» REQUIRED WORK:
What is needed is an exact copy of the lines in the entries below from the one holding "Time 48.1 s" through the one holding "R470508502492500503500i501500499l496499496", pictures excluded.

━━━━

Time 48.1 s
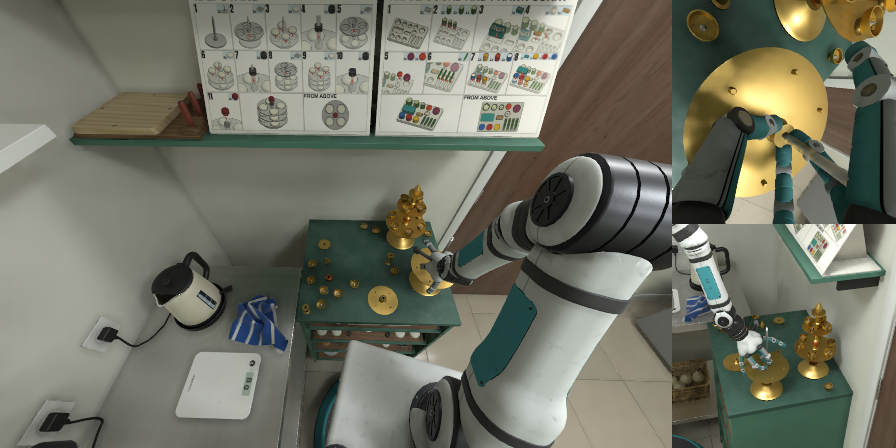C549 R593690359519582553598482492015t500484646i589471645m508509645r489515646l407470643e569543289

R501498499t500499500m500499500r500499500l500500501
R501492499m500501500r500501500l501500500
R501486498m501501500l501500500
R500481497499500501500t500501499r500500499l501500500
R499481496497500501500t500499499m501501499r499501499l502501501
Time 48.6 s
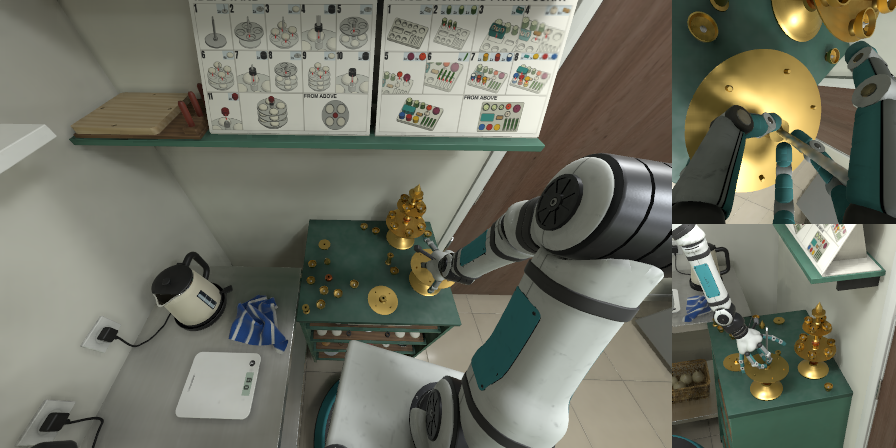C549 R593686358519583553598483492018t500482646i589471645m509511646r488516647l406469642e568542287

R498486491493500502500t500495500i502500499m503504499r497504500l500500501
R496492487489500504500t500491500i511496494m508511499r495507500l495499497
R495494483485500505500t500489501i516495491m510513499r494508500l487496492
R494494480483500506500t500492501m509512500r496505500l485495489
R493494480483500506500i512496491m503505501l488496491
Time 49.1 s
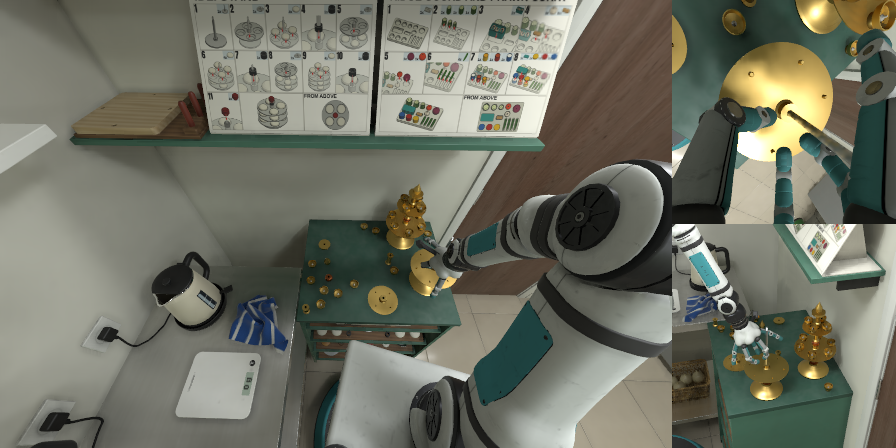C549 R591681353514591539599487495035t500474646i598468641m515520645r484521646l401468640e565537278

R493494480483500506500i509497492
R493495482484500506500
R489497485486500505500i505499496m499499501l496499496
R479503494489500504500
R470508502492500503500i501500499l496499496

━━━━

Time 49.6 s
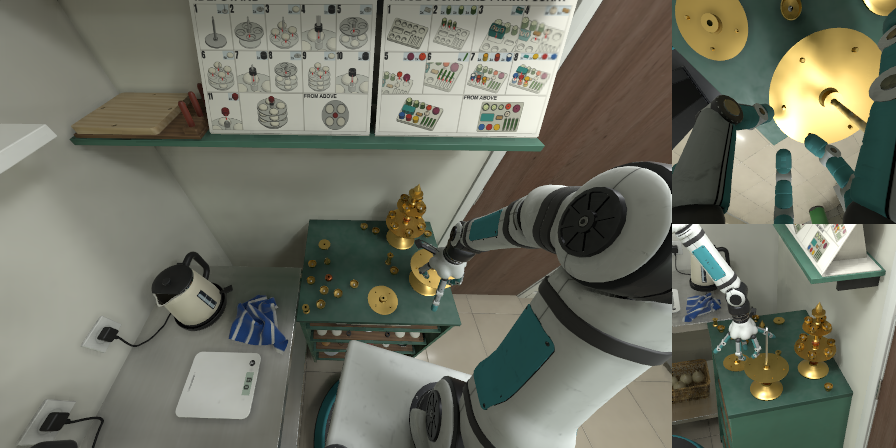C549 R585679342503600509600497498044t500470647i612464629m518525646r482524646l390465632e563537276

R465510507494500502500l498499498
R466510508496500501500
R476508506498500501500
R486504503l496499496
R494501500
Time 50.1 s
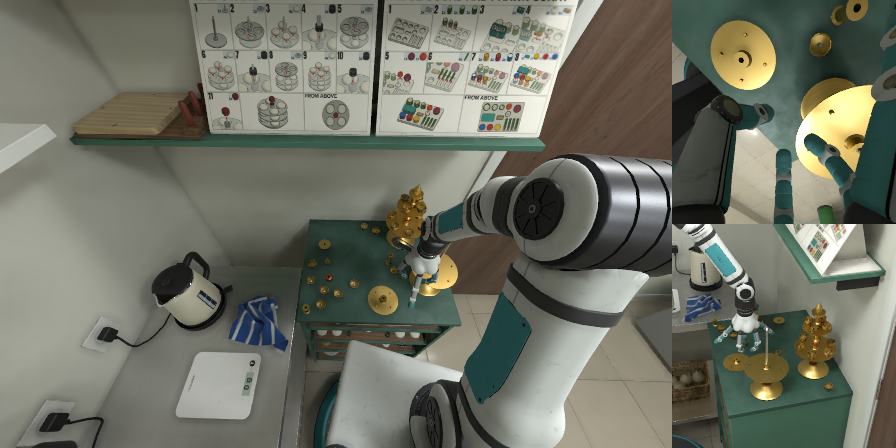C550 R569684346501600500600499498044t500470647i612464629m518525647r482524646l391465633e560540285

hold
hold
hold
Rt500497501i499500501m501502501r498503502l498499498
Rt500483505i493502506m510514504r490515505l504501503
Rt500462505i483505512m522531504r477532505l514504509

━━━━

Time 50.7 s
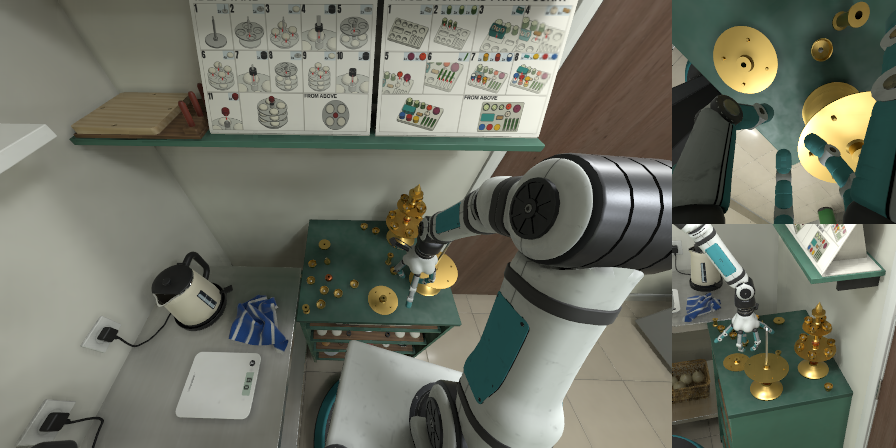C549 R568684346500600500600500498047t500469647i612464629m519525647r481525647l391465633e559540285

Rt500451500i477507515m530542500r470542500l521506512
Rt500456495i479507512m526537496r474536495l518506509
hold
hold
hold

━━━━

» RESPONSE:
Time 48.1 s
C549 R593690359519582553598482492015t500484646i589471645m508509645r489515646l407470643e569543289

R501498499t500499500m500499500r500499500l500500501
R501492499m500501500r500501500l501500500
R501486498m501501500l501500500
R500481497499500501500t500501499r500500499l501500500
R499481496497500501500t500499499m501501499r499501499l502501501
Time 48.6 s
C549 R593686358519583553598483492018t500482646i589471645m509511646r488516647l406469642e568542287

R498486491493500502500t500495500i502500499m503504499r497504500l500500501
R496492487489500504500t500491500i511496494m508511499r495507500l495499497
R495494483485500505500t500489501i516495491m510513499r494508500l487496492
R494494480483500506500t500492501m509512500r496505500l485495489
R493494480483500506500i512496491m503505501l488496491
Time 49.1 s
C549 R591681353514591539599487495035t500474646i598468641m515520645r484521646l401468640e565537278

R493494480483500506500i509497492
R493495482484500506500
R489497485486500505500i505499496m499499501l496499496
R479503494489500504500
R470508502492500503500i501500499l496499496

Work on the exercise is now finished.